Giuseppe Andreoli (11 June 1892 - 28 January 1945) was an Italian military officer during World War II.

==Biography==

He was born in Milan on 11 June 1892, the son of Guglielmo Androni, and in 1909 he entered the Royal Military Academy of Artillery and Engineers in Turin, graduating on February 23, 1913 with the rank of artillery second lieutenant, assigned to the 10th Field Artillery Regiment. During the First World War he was promoted to lieutenant and then to captain for war merit in the battles on the Karst plateau. After the war he served with the 6th Heavy Field Artillery Regiment and attended the courses of the Army School of War in 1922-1923, after which he was attached to the staff of the Military Division of Treviso and later of that of Trieste.

He was promoted to major in 1926 and to lieutenant colonel in 1927, serving for the next ten years in the General Staff Corps; on 1 January 1937 he was promoted to colonel and given command of the 30th Artillery Regiment, part of the 7th Infantry Division Lupi di Toscana, with which he was sent to Albania in April 1939 when Italy invaded that country. In the following August he was called to direct the Information Office of the Armed Forces High Command Albania and on the following year he was given the same assignment at the Command of the Army of the Po on the eve of the entry of the Kingdom of Italy into World War II, which took place on 10 June 1940.

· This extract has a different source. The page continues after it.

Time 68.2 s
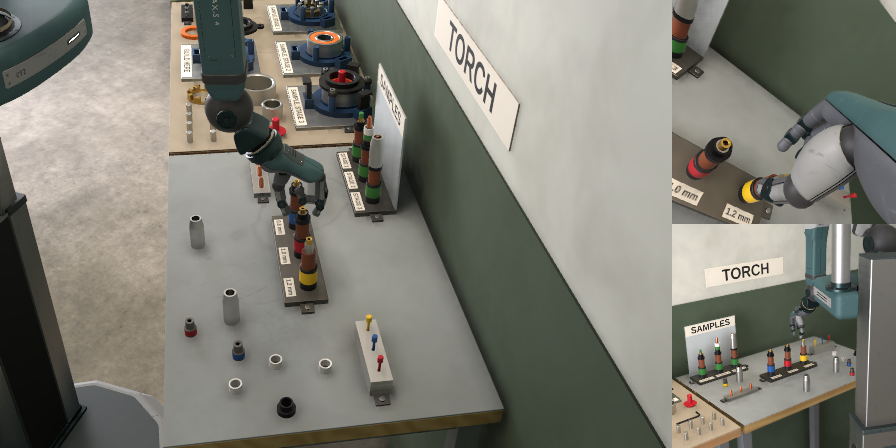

In June 1940, he participated in the operations on the western frontier against France. He was later made Chief of Staff of the 4th Army Corps, and then of the 9th Army, deployed on the Greek-Albanian front, until 29 June 1941. On 1 July 1941, he was promoted to brigadier general, being then given command of the artillery of the 1st Army Corps in Turin. From 12 January 1943, he was assigned to the headquarters of the 4th Army in Provence and given command of the "Argens" Tactical Group (composed of the 7th Alpini Regiment, the 18th Bersaglieri Regiment, two artillery groups and smaller units), which was then dissolved on 4 April. On 26 April 1943, having been temporarily elevated to the rank of major general, he assumed command of the 224th Coastal Division in Nice, replacing General Luigi Mazzini, and on 6 August he replaced General Mario Badino Rossi as commander of the 2nd Cavalry Division Emanuele Filiberto Testa di Ferro, garrisoning the area between Menton, Antibes, Saint Tropez and the Italian border.

When the Armistice of Cassibile was announced, on 8 September 1943, the Division was in the process of being repatriated, and was ordered to take up position between Cuneo and the French border in order to slow down the German advance and allow other Italian units that were still in France to cross the border. On 18 September, Andreoli was captured by German troops in Cuneo, being then sent to Oflag 64/Z in Schokken, Poland, where he remained until early 1945. In mid-January, with the Red Army reaching the Vistula, the Nazi command decided to evacuate the camp and transfer its internees to Luckenwalde, south of Berlin, with a forced march. Along with sixteen other prisoners (the weakest of the column, who were too exhausted to continue the march and made a stop with the permission of the German commander, who however refused to write a statement that they had been left behind with his consent rather than escaped), Andreoli stopped on the way, in Kuźnica Żelichowska, looking for food in a tavern; the group was however noticed by a non-commissioned officer of the Luftwaffe and reported to the SS. The latter rounded up the prisoners and forced them to resume the march, shooting those who were unable to keep pace with the main group; Andreoli, who walked too slowly, was among those thus murdered, along with generals Carlo Spatocco, Emanuele Balbo Bertone, Alberto Trionfi, Alessandro Vaccaneo and Ugo Ferrero. He was buried by the locals in the village cemetery.